NOTAS AL MARGEN
David Fernández
Un cowboy iluminado de otra época
El Observatorio
HAY palabras que casi resultan trasnochadas antes de hacerse dueñas de la escena de nuestros comentarios y conversaciones. Que nos abandonan sin apenas hacerse notar, con esa humildad ya tan en desuso por los propios hablantes. Tanto es así que, a veces, hay que enseñárselas al diccionario del ordenador -el cual puede ser más extenso que el del común de los mortales-. Eso me ha ocurrido a mí ahora mismo con el título de este artículo: bonhomía. Siempre me ha gustado esta palabra. Por su sonoridad, pero también y sobre todo por su significado. Esas afabilidad, sencillez, bondad y honradez en el carácter y en el comportamiento con que el diccionario describe bonhomía. Me ha gustado siempre por la escasez de las personas a quienes atribuirla y porque siempre he pensado que la mejor manera de definir a mi padre era destacar su hombría de bien. Pero este artículo de hoy no va dedicado a mi padre.

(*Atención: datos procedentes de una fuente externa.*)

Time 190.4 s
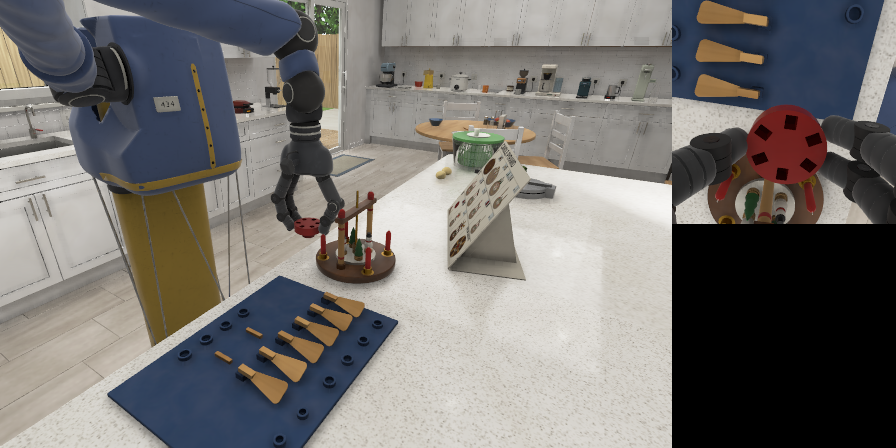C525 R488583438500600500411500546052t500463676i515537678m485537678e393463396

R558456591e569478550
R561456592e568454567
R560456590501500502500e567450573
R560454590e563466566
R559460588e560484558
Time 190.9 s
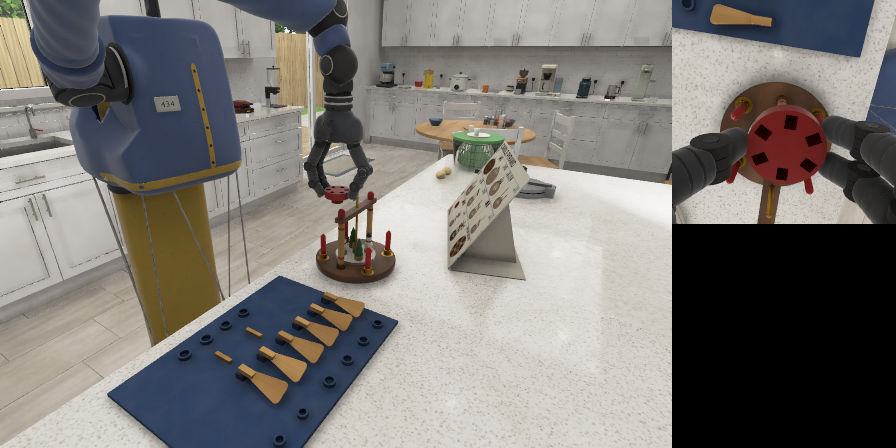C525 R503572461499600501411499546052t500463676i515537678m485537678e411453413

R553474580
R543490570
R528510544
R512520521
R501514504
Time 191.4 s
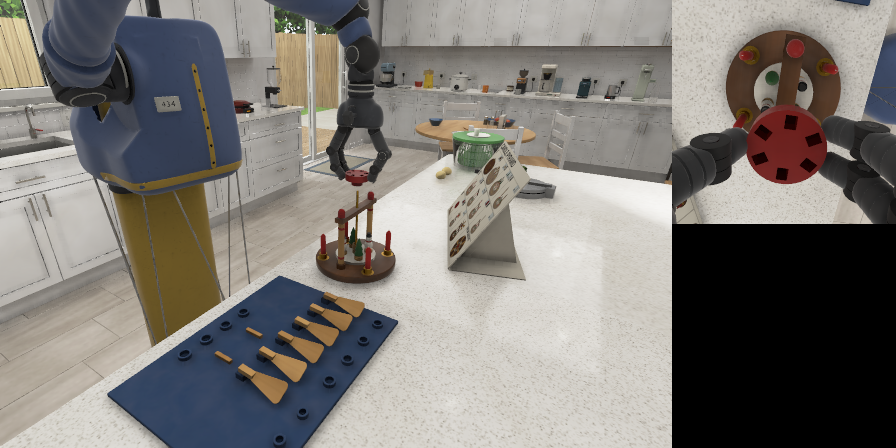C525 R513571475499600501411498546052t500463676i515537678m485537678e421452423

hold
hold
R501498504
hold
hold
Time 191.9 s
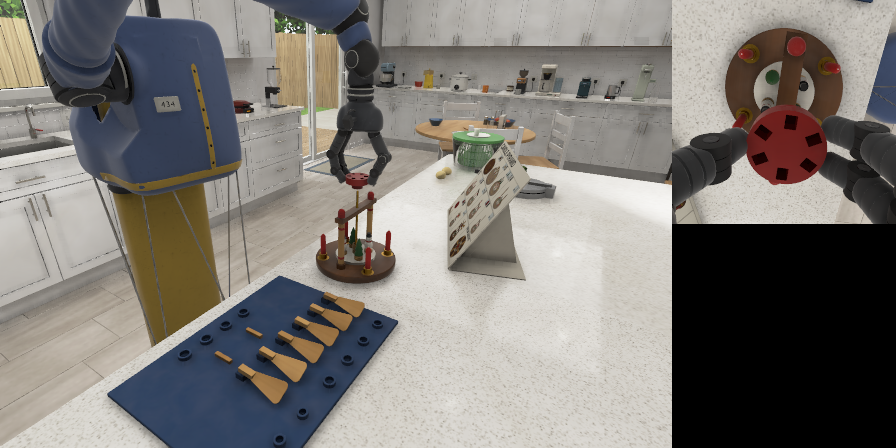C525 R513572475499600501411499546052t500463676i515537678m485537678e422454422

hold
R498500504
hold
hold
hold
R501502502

Si es difícil encontrar personas afables, sencillas y humildes en la vida diaria, las dificultades aumentan en un mundo tan competitivo como el científico en el que -siempre lo he manifestado con claridad- la mayor motivación es la vanidad. Sentir que uno ha entendido algo antes que el resto de la humanidad y además es reconocido por ello alimenta los voraces egos de los científicos a falta de recompensas crematísticas. Y eso es así durante toda la vida profesional, a pesar de que, como en otros ámbitos, el periodo culminante de la carrera científica se sitúa estadísticamente alrededor de los cuarenta y cinco años. Después de ese momento, la actividad se diversifica y la lucidez inspirada se emplea también en conducir a otros más que en crecer uno mismo. Por eso es tan difícil encontrar a alguien, como el amigo a quien dedico estas letras, que más allá de los cincuenta (y él de los sesenta) haya continuado aumentado su estatura científica de la forma que él lo ha hecho. Y lo que es aún más admirable: se ha ido haciendo una autoridad de talla mundial con el paso continuado de los años, con la blanca repoblación de su cabello y su barba, a la vez que su sonrisa franca, su mirada limpia, su gesto afectuoso, su palabra amable y su conversación exenta de rencores y de críticas nos han recompensado a todos aquellos quienes tenemos la suerte y el orgullo de ser sus compañeros y, además, sus amigos. No voy a decir tu apellido, José Antonio, porque tu propia bonhomía te haría ruborizar, pero todos los que me conocen, los que nos conocen, saben desde el principio a quién me estaba refiriendo.